Africa awaits Obama's turn on leadership

The president's trip to Ghana challenges him to build on the work of his predecessors.

Every recent US president has faced major crises in Africa – the Rwanda genocide, US embassy bombings, Darfur, Zimbabwe. Barack Obama, who makes his first presidential visit to sub-Saharan Africa July 10 and 11, inherits several of these crises. Others loom.

The lesson for Mr. Obama? To develop a cohesive strategy for Africa that gets at those conditions that may lead to conflict.

His two recent predecessors gave him something to start with. Bill Clinton put Africa firmly on Washington's foreign-policy agenda – an accomplishment in itself. Eventually, his boosterism culminated in a hard-won Africa trade agreement, but its potential is far from realized.

George W. Bush invested in a spending surge on HIV/AIDS, changing the narrative from funerals to hope for millions of Africans. And in a program known as the Millennium Challenge, he linked development grants to criteria: good governance, investment in health and education, and sound economic policies. Still, little money has actually been disbursed.

These have been important additions to US policy in Africa, but they are just points in a picture – not a fully framed vision. Obama's challenge is to fill in the missing pieces so they fit together as a whole. And this at a time of tremendous pressure on US spending.

As a son of the continent, Obama's persona there is priceless. It gives him unique leverage. He can use it – at little cost to US taxpayers – during his trip to Ghana in West Africa, his last stop after travels this week to Russia and the Group of 8 summit of advanced economies in Italy.

In his Ghana speech, Obama will hold up that country as an example of good governance that fosters economic growth and stability (this is why he's not going to unstable Kenya, birthplace of his father). The governance message needs spreading, given Africa's rollback of democracy in recent years.

The president will also focus on helping Africa feed itself – a topic at the G-8 summit, where the administration is proposing an international fund for agricultural development in poor countries. Food aid brings needed short-term relief, but the lasting solution is to encourage agriculture by building up irrigation and roads and opening up international food trade.

In an interview with AllAfrica.com, Obama lamented that the "green revolution" that boosted India's food production in the 1960s has yet to be copied in Africa. "We need tried-and-true agricultural methods and technologies that are cheap and are efficient, but could have a huge impact in terms of people's day-to-day well-being," he said.

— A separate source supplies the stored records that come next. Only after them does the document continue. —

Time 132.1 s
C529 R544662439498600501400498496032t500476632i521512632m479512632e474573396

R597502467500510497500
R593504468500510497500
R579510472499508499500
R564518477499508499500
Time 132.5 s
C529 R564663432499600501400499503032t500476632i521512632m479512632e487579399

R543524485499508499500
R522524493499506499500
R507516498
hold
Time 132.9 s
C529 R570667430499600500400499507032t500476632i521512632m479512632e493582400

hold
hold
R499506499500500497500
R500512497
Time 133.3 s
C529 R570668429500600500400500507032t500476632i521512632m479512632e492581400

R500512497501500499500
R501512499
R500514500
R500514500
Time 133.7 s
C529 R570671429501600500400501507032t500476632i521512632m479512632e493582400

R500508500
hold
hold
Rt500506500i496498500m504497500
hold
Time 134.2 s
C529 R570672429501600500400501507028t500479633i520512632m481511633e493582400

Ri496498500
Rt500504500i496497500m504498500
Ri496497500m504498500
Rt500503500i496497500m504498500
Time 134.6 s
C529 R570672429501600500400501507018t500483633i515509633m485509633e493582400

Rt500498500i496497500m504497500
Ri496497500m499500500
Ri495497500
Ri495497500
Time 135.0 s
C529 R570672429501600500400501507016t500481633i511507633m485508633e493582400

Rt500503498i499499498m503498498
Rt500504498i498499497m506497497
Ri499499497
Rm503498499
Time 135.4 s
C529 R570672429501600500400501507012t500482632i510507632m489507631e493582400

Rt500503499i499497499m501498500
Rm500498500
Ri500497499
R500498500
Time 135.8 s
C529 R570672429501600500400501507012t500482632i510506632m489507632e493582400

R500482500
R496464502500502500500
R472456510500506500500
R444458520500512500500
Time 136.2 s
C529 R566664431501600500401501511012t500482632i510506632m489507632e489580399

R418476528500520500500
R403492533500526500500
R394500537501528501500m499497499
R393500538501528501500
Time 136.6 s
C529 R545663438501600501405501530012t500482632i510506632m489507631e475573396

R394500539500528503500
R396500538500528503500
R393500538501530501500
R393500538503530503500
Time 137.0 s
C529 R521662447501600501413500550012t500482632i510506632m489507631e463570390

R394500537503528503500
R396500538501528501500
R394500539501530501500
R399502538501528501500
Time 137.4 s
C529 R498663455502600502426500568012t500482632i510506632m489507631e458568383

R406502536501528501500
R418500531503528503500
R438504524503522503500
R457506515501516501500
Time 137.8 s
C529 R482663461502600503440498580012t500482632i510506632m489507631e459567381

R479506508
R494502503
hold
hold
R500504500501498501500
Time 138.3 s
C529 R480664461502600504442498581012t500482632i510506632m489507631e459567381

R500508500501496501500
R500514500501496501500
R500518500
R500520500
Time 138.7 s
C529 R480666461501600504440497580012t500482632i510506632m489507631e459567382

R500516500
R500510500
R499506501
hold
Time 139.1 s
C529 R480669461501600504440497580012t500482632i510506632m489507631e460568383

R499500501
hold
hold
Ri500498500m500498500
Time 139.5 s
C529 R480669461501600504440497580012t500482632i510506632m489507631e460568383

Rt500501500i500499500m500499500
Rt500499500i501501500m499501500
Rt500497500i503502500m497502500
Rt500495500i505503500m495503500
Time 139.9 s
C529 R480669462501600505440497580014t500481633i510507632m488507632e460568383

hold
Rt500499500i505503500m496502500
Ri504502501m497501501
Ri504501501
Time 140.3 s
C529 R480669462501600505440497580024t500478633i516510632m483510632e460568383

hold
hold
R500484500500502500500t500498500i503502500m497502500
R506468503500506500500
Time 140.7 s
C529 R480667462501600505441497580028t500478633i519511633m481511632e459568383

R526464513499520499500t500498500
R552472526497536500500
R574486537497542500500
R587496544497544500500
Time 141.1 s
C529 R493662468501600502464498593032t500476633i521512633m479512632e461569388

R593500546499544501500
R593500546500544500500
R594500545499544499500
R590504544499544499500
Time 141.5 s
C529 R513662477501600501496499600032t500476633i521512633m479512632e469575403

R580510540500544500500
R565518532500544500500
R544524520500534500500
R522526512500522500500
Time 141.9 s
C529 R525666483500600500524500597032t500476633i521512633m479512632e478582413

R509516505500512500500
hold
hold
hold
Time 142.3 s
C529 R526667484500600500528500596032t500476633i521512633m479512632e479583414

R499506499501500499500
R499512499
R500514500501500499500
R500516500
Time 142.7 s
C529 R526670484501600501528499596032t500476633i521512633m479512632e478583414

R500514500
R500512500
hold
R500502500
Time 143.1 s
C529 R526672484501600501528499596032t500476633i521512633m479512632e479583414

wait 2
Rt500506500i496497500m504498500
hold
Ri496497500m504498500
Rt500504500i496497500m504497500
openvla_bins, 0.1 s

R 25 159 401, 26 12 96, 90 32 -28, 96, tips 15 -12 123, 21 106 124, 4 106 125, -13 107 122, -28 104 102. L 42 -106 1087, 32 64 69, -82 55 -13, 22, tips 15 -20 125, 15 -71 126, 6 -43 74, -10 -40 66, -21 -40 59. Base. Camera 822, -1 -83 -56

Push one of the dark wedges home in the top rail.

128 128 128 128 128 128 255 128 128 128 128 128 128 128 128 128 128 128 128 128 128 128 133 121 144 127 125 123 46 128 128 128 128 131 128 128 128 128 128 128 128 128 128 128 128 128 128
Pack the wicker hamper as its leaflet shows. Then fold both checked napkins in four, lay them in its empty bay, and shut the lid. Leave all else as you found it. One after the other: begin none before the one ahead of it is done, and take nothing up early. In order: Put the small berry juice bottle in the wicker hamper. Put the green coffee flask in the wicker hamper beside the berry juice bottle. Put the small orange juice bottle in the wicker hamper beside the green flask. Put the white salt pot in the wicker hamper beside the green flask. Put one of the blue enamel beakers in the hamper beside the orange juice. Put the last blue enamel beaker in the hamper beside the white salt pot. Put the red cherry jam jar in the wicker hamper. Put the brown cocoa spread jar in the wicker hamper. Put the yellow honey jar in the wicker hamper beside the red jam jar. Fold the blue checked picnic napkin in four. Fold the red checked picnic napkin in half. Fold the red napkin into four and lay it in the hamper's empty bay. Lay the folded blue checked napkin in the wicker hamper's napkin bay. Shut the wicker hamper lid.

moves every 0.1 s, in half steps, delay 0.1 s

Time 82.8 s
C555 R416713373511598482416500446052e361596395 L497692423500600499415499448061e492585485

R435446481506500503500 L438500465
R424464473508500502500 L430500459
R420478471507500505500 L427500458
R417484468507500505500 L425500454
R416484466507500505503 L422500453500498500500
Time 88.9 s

Donor countries such as Canada and Britain no longer insist that their own farmers supply Africa. But in the US, Congress has consistently refused to allow even a portion of US food-aid funds to buy crops directly from African farmers to feed Africans. Will Obama push for that?

And will he pressure Congress to further open the US market and end farm subsidies that hinder African food exports? These steps won't cost tax dollars, though they're politically pricey.

Democracy promotion and food security – two important pieces for the Africa puzzle. But there are many more, including challenging security and antiterrorism issues. Can Obama fit them all together?